Aarding

De onderconstructie moet elektrisch worden vereffend, zodat er geen gevaarlijke spanningen zijn tussen de verschillende onderdelen

Draadgoten mogen niet worden gebruikt als hoofdaansluiting voor aarding: er moet een kabel van het hoofdaardingspunt naar het dak worden gebracht en van daaruit moet al het andere worden aangesloten.

NEN1010 specificeert geen advieswaarde en stelt alleen dat “de weerstand laag zal zijn”.

Scope 12 geeft een max. waarde van 10 ohm. 10 ohm is nog steeds een vrij hoge waarde en installateurs zouden naar waarden van 0,1 – 1 ohm moeten kijken.

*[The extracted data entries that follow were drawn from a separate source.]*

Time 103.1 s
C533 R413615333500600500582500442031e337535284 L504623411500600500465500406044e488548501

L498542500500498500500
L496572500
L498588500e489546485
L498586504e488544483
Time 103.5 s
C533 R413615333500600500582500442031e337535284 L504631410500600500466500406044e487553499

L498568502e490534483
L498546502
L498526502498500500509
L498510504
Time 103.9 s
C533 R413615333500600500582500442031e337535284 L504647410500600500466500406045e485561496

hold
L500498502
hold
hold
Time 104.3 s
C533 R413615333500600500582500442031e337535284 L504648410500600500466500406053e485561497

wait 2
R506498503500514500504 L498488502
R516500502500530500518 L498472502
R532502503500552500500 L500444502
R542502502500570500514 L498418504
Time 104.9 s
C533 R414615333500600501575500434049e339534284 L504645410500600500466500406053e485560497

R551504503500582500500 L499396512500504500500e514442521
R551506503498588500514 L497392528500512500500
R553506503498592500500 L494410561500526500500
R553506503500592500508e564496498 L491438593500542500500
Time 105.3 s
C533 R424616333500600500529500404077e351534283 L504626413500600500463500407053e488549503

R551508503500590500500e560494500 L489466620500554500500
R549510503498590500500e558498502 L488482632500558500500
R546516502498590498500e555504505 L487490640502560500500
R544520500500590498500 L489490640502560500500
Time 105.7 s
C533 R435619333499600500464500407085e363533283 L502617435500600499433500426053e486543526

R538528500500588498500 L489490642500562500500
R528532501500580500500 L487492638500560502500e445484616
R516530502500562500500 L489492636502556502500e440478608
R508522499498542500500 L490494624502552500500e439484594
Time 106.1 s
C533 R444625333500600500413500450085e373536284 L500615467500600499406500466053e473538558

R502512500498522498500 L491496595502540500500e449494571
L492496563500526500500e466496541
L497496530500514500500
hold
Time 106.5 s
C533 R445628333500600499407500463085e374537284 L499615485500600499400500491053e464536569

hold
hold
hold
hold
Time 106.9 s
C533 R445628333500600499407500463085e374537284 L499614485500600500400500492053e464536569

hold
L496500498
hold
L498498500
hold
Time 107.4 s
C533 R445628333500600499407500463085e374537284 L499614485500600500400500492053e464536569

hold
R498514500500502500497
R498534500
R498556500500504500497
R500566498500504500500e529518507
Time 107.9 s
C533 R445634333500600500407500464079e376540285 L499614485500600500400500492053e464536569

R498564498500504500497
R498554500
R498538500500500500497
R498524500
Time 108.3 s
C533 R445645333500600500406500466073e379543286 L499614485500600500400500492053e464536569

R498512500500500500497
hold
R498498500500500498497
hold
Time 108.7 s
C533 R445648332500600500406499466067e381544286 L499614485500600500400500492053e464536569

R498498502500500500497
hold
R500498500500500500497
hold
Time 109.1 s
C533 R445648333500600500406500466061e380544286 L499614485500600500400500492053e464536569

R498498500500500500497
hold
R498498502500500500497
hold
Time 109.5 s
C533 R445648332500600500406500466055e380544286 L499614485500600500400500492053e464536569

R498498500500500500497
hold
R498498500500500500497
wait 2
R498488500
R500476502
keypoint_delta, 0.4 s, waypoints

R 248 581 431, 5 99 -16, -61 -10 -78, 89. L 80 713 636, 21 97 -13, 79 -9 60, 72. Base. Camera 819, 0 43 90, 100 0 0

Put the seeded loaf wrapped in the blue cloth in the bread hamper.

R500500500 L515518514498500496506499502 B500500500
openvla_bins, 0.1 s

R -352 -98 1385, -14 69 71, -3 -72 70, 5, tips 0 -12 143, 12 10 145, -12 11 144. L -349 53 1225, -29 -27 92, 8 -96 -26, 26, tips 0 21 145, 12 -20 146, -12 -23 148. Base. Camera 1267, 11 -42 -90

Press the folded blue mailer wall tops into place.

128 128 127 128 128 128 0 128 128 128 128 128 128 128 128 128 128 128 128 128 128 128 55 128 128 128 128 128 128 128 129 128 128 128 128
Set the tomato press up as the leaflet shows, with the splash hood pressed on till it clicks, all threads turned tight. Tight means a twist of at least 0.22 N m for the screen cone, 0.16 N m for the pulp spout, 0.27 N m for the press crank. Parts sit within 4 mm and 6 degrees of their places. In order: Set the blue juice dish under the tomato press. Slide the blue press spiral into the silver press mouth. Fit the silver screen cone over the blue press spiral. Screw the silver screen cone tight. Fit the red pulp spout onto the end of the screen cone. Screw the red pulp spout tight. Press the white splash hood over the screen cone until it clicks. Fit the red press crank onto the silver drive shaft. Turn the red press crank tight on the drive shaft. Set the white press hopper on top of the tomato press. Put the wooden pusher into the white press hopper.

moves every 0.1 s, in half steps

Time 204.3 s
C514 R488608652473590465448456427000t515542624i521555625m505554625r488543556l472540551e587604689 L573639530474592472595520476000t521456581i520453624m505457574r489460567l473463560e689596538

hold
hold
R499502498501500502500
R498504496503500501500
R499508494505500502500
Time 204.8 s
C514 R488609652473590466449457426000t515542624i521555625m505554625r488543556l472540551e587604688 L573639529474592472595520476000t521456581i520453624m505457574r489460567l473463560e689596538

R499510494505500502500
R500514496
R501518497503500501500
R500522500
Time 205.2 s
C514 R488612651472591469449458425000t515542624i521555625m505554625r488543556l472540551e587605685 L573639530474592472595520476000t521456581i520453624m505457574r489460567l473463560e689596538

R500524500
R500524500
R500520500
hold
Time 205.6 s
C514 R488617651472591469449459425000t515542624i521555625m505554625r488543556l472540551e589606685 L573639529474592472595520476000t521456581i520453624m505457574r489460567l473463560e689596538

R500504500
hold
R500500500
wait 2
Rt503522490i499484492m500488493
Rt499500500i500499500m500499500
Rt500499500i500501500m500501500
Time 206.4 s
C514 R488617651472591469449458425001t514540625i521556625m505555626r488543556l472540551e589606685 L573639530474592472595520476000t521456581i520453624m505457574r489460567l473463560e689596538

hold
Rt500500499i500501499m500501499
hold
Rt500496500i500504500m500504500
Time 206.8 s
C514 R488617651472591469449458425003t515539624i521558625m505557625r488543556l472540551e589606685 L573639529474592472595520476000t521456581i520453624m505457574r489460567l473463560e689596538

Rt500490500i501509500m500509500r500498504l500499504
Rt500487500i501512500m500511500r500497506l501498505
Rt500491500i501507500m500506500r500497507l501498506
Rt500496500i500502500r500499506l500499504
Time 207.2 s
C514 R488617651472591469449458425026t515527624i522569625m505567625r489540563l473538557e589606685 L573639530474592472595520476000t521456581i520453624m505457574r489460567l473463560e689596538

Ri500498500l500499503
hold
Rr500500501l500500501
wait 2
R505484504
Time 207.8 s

  • Als een zonnepaneelsysteem meer dan 50 cm verwijderd is van een onderdeel van een bliksemsysteem, heeft dit geen invloed op het ontwerp. Nergens op het dak mogen de DC-kabels de buitenkant van de bescherming kruisen (dit betekent meestal dat de kabels door een gat in het dak komen en niet aan de zijkant van het gebouw)
  • Als een zonnepaneelsysteem zich op minder dan 50 cm afstand bevindt, moet het op het bliksemsysteem worden aangesloten. De bedrading op het dak moet 16 mm2 zijn. De aarde van de omvormer mag niet op het dak worden aangesloten. Bovendien moeten de DC-kabels worden beschermd door een klasse I overspanningsapparaat (meestal een extra externe doos)
    • We bevelen met klem aan dat de installateur vooraf contact opneemt met de installateur van het bliksemsysteem als dit moet gebeuren.
  • In het algemeen moet de bekabeling zo worden uitgevoerd dat + en – bij elkaar worden gehouden om grote spanningsverschillen door inductie te voorkomen (zie hieronder).

Om inductielussen te voorkomen, moet de runback-kabel het pad van de moduleaansluitingen volgen.